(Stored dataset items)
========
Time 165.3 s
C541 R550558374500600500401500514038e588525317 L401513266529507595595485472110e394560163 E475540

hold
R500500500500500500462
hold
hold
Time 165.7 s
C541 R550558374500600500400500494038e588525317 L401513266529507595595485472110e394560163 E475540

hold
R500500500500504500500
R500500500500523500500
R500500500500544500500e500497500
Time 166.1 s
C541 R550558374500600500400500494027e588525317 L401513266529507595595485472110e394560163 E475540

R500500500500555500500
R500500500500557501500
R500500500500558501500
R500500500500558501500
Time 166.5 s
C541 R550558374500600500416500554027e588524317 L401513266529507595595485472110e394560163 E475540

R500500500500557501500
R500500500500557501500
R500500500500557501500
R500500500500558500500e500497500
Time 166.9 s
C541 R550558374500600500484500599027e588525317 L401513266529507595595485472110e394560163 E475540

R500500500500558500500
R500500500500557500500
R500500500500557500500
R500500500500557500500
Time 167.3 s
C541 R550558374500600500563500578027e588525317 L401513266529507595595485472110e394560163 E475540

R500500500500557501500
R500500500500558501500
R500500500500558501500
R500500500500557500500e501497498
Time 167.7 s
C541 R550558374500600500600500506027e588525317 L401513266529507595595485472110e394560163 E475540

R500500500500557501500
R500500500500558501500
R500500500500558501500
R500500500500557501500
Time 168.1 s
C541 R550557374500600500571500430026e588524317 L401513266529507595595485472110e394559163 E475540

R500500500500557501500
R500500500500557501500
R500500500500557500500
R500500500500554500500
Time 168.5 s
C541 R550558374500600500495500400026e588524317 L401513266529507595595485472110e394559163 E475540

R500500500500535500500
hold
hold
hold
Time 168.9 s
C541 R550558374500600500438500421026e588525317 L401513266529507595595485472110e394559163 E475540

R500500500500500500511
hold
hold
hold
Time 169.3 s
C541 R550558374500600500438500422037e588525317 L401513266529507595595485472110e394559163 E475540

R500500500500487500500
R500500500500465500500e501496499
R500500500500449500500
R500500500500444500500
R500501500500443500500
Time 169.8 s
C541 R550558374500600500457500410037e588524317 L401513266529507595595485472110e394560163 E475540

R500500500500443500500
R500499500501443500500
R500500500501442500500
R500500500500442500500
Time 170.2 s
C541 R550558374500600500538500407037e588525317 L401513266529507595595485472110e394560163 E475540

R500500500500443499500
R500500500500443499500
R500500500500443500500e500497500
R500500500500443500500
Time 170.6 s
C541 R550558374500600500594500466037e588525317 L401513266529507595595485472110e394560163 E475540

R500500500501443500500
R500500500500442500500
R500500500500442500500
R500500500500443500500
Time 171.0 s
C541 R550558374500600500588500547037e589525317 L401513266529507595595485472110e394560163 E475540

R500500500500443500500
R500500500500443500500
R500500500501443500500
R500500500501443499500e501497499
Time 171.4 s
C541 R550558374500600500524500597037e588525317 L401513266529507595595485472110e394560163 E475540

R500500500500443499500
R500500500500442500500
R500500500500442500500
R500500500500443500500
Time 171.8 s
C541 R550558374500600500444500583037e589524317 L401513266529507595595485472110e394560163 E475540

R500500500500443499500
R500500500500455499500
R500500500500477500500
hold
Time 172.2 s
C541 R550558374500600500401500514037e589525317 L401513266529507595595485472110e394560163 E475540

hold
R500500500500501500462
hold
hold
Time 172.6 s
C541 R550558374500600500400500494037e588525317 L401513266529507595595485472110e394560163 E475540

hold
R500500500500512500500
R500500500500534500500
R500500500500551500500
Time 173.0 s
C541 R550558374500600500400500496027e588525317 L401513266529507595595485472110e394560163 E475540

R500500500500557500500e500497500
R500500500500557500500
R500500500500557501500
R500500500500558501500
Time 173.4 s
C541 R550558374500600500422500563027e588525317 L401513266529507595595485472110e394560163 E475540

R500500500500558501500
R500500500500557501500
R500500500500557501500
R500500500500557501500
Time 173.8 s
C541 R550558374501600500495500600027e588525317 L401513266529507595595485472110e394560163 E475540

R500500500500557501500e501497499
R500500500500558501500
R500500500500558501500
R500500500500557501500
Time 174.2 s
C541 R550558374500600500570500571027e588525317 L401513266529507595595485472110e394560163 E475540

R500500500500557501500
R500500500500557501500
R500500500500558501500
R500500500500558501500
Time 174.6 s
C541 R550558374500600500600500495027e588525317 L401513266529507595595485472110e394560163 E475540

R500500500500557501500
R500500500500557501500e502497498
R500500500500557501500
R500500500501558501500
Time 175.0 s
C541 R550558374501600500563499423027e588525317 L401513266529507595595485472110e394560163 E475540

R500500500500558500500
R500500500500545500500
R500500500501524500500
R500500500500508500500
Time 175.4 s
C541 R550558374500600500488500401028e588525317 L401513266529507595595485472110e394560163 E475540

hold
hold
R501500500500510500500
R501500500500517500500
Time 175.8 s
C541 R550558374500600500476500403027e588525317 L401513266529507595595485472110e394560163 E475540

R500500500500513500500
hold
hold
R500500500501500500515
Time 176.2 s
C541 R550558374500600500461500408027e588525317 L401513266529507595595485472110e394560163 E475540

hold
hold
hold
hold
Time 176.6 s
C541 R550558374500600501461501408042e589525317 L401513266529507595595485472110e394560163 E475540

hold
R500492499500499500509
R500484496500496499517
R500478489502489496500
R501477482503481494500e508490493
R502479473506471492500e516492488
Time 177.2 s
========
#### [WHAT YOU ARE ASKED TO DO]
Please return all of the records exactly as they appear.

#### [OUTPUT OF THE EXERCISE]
Time 165.3 s
C541 R550558374500600500401500514038e588525317 L401513266529507595595485472110e394560163 E475540

hold
R500500500500500500462
hold
hold
Time 165.7 s
C541 R550558374500600500400500494038e588525317 L401513266529507595595485472110e394560163 E475540

hold
R500500500500504500500
R500500500500523500500
R500500500500544500500e500497500
Time 166.1 s
C541 R550558374500600500400500494027e588525317 L401513266529507595595485472110e394560163 E475540

R500500500500555500500
R500500500500557501500
R500500500500558501500
R500500500500558501500
Time 166.5 s
C541 R550558374500600500416500554027e588524317 L401513266529507595595485472110e394560163 E475540

R500500500500557501500
R500500500500557501500
R500500500500557501500
R500500500500558500500e500497500
Time 166.9 s
C541 R550558374500600500484500599027e588525317 L401513266529507595595485472110e394560163 E475540

R500500500500558500500
R500500500500557500500
R500500500500557500500
R500500500500557500500
Time 167.3 s
C541 R550558374500600500563500578027e588525317 L401513266529507595595485472110e394560163 E475540

R500500500500557501500
R500500500500558501500
R500500500500558501500
R500500500500557500500e501497498
Time 167.7 s
C541 R550558374500600500600500506027e588525317 L401513266529507595595485472110e394560163 E475540

R500500500500557501500
R500500500500558501500
R500500500500558501500
R500500500500557501500
Time 168.1 s
C541 R550557374500600500571500430026e588524317 L401513266529507595595485472110e394559163 E475540

R500500500500557501500
R500500500500557501500
R500500500500557500500
R500500500500554500500
Time 168.5 s
C541 R550558374500600500495500400026e588524317 L401513266529507595595485472110e394559163 E475540

R500500500500535500500
hold
hold
hold
Time 168.9 s
C541 R550558374500600500438500421026e588525317 L401513266529507595595485472110e394559163 E475540

R500500500500500500511
hold
hold
hold
Time 169.3 s
C541 R550558374500600500438500422037e588525317 L401513266529507595595485472110e394559163 E475540

R500500500500487500500
R500500500500465500500e501496499
R500500500500449500500
R500500500500444500500
R500501500500443500500
Time 169.8 s
C541 R550558374500600500457500410037e588524317 L401513266529507595595485472110e394560163 E475540

R500500500500443500500
R500499500501443500500
R500500500501442500500
R500500500500442500500
Time 170.2 s
C541 R550558374500600500538500407037e588525317 L401513266529507595595485472110e394560163 E475540

R500500500500443499500
R500500500500443499500
R500500500500443500500e500497500
R500500500500443500500
Time 170.6 s
C541 R550558374500600500594500466037e588525317 L401513266529507595595485472110e394560163 E475540

R500500500501443500500
R500500500500442500500
R500500500500442500500
R500500500500443500500
Time 171.0 s
C541 R550558374500600500588500547037e589525317 L401513266529507595595485472110e394560163 E475540

R500500500500443500500
R500500500500443500500
R500500500501443500500
R500500500501443499500e501497499
Time 171.4 s
C541 R550558374500600500524500597037e588525317 L401513266529507595595485472110e394560163 E475540

R500500500500443499500
R500500500500442500500
R500500500500442500500
R500500500500443500500
Time 171.8 s
C541 R550558374500600500444500583037e589524317 L401513266529507595595485472110e394560163 E475540

R500500500500443499500
R500500500500455499500
R500500500500477500500
hold
Time 172.2 s
C541 R550558374500600500401500514037e589525317 L401513266529507595595485472110e394560163 E475540

hold
R500500500500501500462
hold
hold
Time 172.6 s
C541 R550558374500600500400500494037e588525317 L401513266529507595595485472110e394560163 E475540

hold
R500500500500512500500
R500500500500534500500
R500500500500551500500
Time 173.0 s
C541 R550558374500600500400500496027e588525317 L401513266529507595595485472110e394560163 E475540

R500500500500557500500e500497500
R500500500500557500500
R500500500500557501500
R500500500500558501500
Time 173.4 s
C541 R550558374500600500422500563027e588525317 L401513266529507595595485472110e394560163 E475540

R500500500500558501500
R500500500500557501500
R500500500500557501500
R500500500500557501500
Time 173.8 s
C541 R550558374501600500495500600027e588525317 L401513266529507595595485472110e394560163 E475540

R500500500500557501500e501497499
R500500500500558501500
R500500500500558501500
R500500500500557501500
Time 174.2 s
C541 R550558374500600500570500571027e588525317 L401513266529507595595485472110e394560163 E475540

R500500500500557501500
R500500500500557501500
R500500500500558501500
R500500500500558501500
Time 174.6 s
C541 R550558374500600500600500495027e588525317 L401513266529507595595485472110e394560163 E475540

R500500500500557501500
R500500500500557501500e502497498
R500500500500557501500
R500500500501558501500
Time 175.0 s
C541 R550558374501600500563499423027e588525317 L401513266529507595595485472110e394560163 E475540

R500500500500558500500
R500500500500545500500
R500500500501524500500
R500500500500508500500
Time 175.4 s
C541 R550558374500600500488500401028e588525317 L401513266529507595595485472110e394560163 E475540

hold
hold
R501500500500510500500
R501500500500517500500
Time 175.8 s
C541 R550558374500600500476500403027e588525317 L401513266529507595595485472110e394560163 E475540

R500500500500513500500
hold
hold
R500500500501500500515
Time 176.2 s
C541 R550558374500600500461500408027e588525317 L401513266529507595595485472110e394560163 E475540

hold
hold
hold
hold
Time 176.6 s
C541 R550558374500600501461501408042e589525317 L401513266529507595595485472110e394560163 E475540

hold
R500492499500499500509
R500484496500496499517
R500478489502489496500
R501477482503481494500e508490493
R502479473506471492500e516492488
Time 177.2 s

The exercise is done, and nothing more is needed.